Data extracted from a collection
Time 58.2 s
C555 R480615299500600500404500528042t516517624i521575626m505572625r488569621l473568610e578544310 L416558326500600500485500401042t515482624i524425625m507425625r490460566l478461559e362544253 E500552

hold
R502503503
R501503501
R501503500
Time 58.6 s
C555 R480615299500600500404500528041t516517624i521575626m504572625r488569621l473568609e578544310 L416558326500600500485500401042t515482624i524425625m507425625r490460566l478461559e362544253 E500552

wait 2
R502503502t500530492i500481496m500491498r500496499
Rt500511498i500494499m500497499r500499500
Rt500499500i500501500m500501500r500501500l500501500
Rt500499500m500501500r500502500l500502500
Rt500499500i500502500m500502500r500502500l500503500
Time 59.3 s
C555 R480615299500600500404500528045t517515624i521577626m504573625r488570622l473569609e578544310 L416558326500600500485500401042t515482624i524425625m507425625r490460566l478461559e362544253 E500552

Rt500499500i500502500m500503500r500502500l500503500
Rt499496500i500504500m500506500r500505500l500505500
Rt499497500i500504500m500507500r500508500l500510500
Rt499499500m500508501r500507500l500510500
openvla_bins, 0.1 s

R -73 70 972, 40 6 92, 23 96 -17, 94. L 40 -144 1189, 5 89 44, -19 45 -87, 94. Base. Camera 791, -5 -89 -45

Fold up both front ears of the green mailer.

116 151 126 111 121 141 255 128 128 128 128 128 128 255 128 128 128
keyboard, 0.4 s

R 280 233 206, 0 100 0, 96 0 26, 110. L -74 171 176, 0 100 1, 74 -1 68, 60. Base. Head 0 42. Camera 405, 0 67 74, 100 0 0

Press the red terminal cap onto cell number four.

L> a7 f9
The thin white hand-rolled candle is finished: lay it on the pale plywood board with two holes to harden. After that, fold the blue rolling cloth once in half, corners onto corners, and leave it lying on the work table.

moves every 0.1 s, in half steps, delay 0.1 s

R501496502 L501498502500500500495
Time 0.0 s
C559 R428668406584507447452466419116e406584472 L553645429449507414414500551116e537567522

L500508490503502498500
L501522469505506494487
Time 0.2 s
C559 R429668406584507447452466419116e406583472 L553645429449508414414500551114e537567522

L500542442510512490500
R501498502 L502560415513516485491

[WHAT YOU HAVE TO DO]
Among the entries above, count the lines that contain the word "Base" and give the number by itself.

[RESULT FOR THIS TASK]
2